Mariquita Jenny Moberly , née Phillips, (2 November 1855 – 1 November 1937) was an English artist, working in oil paints and watercolours.

==Biography==
Moberly was born on 2 November 1855 to John Phillips and Jane Atkins Phillips at Deptford in London. Her name, mariquita, (literally, "Little Mary") means ladybird in Spanish.

Moberly studied in Germany and under Carolus-Duran in Paris. She painted portraits, figure studies, animals and landscapes in oils, watercolours and pastels.
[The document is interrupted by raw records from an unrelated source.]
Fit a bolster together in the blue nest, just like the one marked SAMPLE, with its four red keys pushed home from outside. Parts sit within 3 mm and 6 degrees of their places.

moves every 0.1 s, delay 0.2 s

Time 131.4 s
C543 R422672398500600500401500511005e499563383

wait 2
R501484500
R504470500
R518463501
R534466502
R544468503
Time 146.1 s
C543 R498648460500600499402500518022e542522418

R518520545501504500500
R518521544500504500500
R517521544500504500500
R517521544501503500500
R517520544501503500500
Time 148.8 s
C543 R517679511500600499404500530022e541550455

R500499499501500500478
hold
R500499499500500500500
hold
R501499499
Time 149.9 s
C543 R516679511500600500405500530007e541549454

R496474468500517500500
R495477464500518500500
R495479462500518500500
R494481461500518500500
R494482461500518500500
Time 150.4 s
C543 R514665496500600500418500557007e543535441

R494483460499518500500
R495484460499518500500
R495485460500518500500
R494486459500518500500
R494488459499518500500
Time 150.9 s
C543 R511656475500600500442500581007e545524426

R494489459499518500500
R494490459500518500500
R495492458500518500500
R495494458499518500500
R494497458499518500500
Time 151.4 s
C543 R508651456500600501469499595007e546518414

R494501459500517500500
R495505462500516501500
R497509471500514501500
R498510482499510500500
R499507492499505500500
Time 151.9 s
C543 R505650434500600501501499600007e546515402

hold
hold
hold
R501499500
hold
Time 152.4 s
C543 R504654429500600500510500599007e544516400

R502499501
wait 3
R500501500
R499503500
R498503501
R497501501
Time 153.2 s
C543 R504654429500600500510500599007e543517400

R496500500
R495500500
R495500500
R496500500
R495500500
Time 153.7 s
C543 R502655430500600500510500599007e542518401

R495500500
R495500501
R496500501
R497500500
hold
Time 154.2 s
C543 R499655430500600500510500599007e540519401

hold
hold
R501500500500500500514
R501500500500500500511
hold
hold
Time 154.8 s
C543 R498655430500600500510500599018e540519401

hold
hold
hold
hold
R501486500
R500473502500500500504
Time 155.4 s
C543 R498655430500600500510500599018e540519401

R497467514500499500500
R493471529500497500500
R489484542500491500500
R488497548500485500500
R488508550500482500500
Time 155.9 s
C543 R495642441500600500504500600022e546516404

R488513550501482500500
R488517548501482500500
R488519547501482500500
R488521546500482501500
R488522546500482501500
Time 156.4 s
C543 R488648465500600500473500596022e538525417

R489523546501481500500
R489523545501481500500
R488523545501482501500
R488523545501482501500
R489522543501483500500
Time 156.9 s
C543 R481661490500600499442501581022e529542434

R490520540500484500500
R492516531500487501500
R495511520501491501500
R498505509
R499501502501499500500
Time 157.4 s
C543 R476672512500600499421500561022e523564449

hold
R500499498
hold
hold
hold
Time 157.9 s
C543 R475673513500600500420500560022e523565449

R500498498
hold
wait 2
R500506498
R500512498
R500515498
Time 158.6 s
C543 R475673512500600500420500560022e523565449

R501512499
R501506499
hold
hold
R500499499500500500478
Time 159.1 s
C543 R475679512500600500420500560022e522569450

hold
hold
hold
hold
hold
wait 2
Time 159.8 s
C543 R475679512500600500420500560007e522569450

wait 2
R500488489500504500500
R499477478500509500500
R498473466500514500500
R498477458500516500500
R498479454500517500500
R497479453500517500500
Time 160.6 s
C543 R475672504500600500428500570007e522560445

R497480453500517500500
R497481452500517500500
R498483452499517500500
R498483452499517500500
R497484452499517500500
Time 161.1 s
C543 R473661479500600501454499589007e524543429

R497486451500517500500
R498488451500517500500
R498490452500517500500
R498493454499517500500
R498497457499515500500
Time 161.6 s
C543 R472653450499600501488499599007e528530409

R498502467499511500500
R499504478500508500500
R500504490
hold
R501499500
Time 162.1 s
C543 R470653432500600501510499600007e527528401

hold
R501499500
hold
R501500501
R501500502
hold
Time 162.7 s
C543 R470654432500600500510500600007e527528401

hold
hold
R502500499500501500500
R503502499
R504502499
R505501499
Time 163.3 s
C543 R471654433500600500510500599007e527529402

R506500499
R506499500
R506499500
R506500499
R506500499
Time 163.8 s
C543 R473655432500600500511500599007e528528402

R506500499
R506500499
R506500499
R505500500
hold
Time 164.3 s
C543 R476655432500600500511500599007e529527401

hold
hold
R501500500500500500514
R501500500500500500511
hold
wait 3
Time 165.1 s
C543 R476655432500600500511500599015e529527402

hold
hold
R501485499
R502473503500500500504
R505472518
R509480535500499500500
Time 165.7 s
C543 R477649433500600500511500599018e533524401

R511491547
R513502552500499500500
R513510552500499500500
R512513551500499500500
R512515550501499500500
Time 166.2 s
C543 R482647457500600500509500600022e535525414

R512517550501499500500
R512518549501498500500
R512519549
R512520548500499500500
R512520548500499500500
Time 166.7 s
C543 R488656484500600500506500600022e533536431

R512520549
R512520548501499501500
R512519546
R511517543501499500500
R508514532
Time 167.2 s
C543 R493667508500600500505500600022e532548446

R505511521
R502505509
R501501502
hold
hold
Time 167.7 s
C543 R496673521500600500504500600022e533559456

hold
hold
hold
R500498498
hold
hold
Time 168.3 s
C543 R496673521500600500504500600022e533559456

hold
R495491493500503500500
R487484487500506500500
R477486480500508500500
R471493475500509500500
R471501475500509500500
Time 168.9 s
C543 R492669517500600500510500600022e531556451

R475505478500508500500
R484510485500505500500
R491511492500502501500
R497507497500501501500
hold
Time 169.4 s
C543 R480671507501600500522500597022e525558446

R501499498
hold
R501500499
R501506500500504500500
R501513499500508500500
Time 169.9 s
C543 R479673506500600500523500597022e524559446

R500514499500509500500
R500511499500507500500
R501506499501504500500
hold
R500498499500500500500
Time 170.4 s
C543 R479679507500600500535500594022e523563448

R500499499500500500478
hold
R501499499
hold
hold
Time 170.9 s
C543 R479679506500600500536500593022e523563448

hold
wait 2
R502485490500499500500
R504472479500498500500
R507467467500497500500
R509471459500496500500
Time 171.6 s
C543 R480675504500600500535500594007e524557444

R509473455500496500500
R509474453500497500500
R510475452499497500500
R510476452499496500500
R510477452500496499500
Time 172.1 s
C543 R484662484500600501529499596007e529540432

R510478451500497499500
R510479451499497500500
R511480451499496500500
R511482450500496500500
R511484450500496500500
Moberly was a member of the New Society of Artists and exhibited at the Royal Academy in London, with the New Watercolour Society and at both the Royal Hibernian Academy and the Royal West of England Academy in Bristol. She lived in Epsom, and later Mitcham.

In March 2013, a number of her watercolour paintings, in private possession, of a variety of subjects, were shown in the BBC television programme Antiques Roadshow. These included a 1918 self-portrait and a picture of a dog that reputedly belonged to Ernest Shackleton, along with photographs of her paintings of dogs known to be his.

Her works are in a number of public collections, including The Secret Path in the Russell-Cotes Art Gallery & Museum.

She died in Mitcham, Surrey, on 1 November 1937, one day before her 82nd birthday.